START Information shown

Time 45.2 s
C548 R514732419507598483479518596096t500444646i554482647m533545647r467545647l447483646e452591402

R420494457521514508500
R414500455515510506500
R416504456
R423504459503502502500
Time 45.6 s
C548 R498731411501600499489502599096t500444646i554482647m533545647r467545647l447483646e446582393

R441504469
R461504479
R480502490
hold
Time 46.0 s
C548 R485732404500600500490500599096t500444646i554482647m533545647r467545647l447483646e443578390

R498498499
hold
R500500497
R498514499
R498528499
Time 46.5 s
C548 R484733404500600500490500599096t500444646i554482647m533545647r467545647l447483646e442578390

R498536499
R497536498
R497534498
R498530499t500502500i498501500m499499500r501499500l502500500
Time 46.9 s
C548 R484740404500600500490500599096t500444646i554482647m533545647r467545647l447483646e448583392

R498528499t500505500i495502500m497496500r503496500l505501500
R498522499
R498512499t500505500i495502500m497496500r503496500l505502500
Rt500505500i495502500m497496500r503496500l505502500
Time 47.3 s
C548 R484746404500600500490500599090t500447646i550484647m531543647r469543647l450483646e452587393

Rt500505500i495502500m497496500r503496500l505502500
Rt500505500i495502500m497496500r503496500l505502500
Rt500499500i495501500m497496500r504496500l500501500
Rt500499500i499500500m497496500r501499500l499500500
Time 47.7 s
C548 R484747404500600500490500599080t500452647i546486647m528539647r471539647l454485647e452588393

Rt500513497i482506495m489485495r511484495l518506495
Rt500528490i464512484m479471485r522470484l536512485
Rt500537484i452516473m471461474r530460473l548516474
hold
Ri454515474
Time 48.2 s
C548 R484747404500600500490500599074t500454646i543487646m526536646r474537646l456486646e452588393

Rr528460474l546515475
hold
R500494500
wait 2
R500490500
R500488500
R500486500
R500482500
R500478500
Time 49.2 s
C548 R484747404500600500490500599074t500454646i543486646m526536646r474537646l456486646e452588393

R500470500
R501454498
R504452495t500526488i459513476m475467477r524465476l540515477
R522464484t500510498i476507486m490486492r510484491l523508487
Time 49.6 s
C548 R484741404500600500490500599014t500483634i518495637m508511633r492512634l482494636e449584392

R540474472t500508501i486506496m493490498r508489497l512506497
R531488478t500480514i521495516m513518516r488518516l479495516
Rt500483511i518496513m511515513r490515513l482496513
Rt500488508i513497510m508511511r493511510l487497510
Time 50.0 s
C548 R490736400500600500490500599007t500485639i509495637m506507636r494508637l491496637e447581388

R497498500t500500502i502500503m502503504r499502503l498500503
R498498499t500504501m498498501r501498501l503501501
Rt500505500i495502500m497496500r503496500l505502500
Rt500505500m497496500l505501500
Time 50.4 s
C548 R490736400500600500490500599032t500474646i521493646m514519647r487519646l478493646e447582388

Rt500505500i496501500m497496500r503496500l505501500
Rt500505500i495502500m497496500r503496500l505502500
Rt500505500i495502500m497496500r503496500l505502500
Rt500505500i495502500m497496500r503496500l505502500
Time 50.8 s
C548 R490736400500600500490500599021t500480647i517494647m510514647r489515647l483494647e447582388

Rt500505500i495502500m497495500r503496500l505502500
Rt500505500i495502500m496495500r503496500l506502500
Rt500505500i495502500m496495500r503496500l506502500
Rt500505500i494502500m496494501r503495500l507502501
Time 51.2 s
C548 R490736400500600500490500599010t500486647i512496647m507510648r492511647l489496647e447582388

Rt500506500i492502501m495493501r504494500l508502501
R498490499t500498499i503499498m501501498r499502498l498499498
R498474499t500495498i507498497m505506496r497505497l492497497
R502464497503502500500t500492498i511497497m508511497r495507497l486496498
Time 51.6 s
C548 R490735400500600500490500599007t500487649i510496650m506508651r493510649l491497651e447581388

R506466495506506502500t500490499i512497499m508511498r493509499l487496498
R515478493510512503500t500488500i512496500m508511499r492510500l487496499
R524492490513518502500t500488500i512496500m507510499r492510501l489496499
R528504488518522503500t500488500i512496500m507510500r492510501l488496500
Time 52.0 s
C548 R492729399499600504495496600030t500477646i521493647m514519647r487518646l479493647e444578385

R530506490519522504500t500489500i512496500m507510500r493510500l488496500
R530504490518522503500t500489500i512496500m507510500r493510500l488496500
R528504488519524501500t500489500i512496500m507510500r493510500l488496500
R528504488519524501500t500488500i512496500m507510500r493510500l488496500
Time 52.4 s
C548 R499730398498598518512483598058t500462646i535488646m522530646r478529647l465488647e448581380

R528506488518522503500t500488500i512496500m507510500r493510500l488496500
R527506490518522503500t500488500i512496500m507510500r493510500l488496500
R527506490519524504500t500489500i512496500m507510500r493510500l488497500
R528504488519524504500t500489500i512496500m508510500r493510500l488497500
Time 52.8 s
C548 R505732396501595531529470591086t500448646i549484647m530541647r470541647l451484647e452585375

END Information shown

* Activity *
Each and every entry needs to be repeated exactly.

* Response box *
Time 45.2 s
C548 R514732419507598483479518596096t500444646i554482647m533545647r467545647l447483646e452591402

R420494457521514508500
R414500455515510506500
R416504456
R423504459503502502500
Time 45.6 s
C548 R498731411501600499489502599096t500444646i554482647m533545647r467545647l447483646e446582393

R441504469
R461504479
R480502490
hold
Time 46.0 s
C548 R485732404500600500490500599096t500444646i554482647m533545647r467545647l447483646e443578390

R498498499
hold
R500500497
R498514499
R498528499
Time 46.5 s
C548 R484733404500600500490500599096t500444646i554482647m533545647r467545647l447483646e442578390

R498536499
R497536498
R497534498
R498530499t500502500i498501500m499499500r501499500l502500500
Time 46.9 s
C548 R484740404500600500490500599096t500444646i554482647m533545647r467545647l447483646e448583392

R498528499t500505500i495502500m497496500r503496500l505501500
R498522499
R498512499t500505500i495502500m497496500r503496500l505502500
Rt500505500i495502500m497496500r503496500l505502500
Time 47.3 s
C548 R484746404500600500490500599090t500447646i550484647m531543647r469543647l450483646e452587393

Rt500505500i495502500m497496500r503496500l505502500
Rt500505500i495502500m497496500r503496500l505502500
Rt500499500i495501500m497496500r504496500l500501500
Rt500499500i499500500m497496500r501499500l499500500
Time 47.7 s
C548 R484747404500600500490500599080t500452647i546486647m528539647r471539647l454485647e452588393

Rt500513497i482506495m489485495r511484495l518506495
Rt500528490i464512484m479471485r522470484l536512485
Rt500537484i452516473m471461474r530460473l548516474
hold
Ri454515474
Time 48.2 s
C548 R484747404500600500490500599074t500454646i543487646m526536646r474537646l456486646e452588393

Rr528460474l546515475
hold
R500494500
wait 2
R500490500
R500488500
R500486500
R500482500
R500478500
Time 49.2 s
C548 R484747404500600500490500599074t500454646i543486646m526536646r474537646l456486646e452588393

R500470500
R501454498
R504452495t500526488i459513476m475467477r524465476l540515477
R522464484t500510498i476507486m490486492r510484491l523508487
Time 49.6 s
C548 R484741404500600500490500599014t500483634i518495637m508511633r492512634l482494636e449584392

R540474472t500508501i486506496m493490498r508489497l512506497
R531488478t500480514i521495516m513518516r488518516l479495516
Rt500483511i518496513m511515513r490515513l482496513
Rt500488508i513497510m508511511r493511510l487497510
Time 50.0 s
C548 R490736400500600500490500599007t500485639i509495637m506507636r494508637l491496637e447581388

R497498500t500500502i502500503m502503504r499502503l498500503
R498498499t500504501m498498501r501498501l503501501
Rt500505500i495502500m497496500r503496500l505502500
Rt500505500m497496500l505501500
Time 50.4 s
C548 R490736400500600500490500599032t500474646i521493646m514519647r487519646l478493646e447582388

Rt500505500i496501500m497496500r503496500l505501500
Rt500505500i495502500m497496500r503496500l505502500
Rt500505500i495502500m497496500r503496500l505502500
Rt500505500i495502500m497496500r503496500l505502500
Time 50.8 s
C548 R490736400500600500490500599021t500480647i517494647m510514647r489515647l483494647e447582388

Rt500505500i495502500m497495500r503496500l505502500
Rt500505500i495502500m496495500r503496500l506502500
Rt500505500i495502500m496495500r503496500l506502500
Rt500505500i494502500m496494501r503495500l507502501
Time 51.2 s
C548 R490736400500600500490500599010t500486647i512496647m507510648r492511647l489496647e447582388

Rt500506500i492502501m495493501r504494500l508502501
R498490499t500498499i503499498m501501498r499502498l498499498
R498474499t500495498i507498497m505506496r497505497l492497497
R502464497503502500500t500492498i511497497m508511497r495507497l486496498
Time 51.6 s
C548 R490735400500600500490500599007t500487649i510496650m506508651r493510649l491497651e447581388

R506466495506506502500t500490499i512497499m508511498r493509499l487496498
R515478493510512503500t500488500i512496500m508511499r492510500l487496499
R524492490513518502500t500488500i512496500m507510499r492510501l489496499
R528504488518522503500t500488500i512496500m507510500r492510501l488496500
Time 52.0 s
C548 R492729399499600504495496600030t500477646i521493647m514519647r487518646l479493647e444578385

R530506490519522504500t500489500i512496500m507510500r493510500l488496500
R530504490518522503500t500489500i512496500m507510500r493510500l488496500
R528504488519524501500t500489500i512496500m507510500r493510500l488496500
R528504488519524501500t500488500i512496500m507510500r493510500l488496500
Time 52.4 s
C548 R499730398498598518512483598058t500462646i535488646m522530646r478529647l465488647e448581380

R528506488518522503500t500488500i512496500m507510500r493510500l488496500
R527506490518522503500t500488500i512496500m507510500r493510500l488496500
R527506490519524504500t500489500i512496500m507510500r493510500l488497500
R528504488519524504500t500489500i512496500m508510500r493510500l488497500
Time 52.8 s
C548 R505732396501595531529470591086t500448646i549484647m530541647r470541647l451484647e452585375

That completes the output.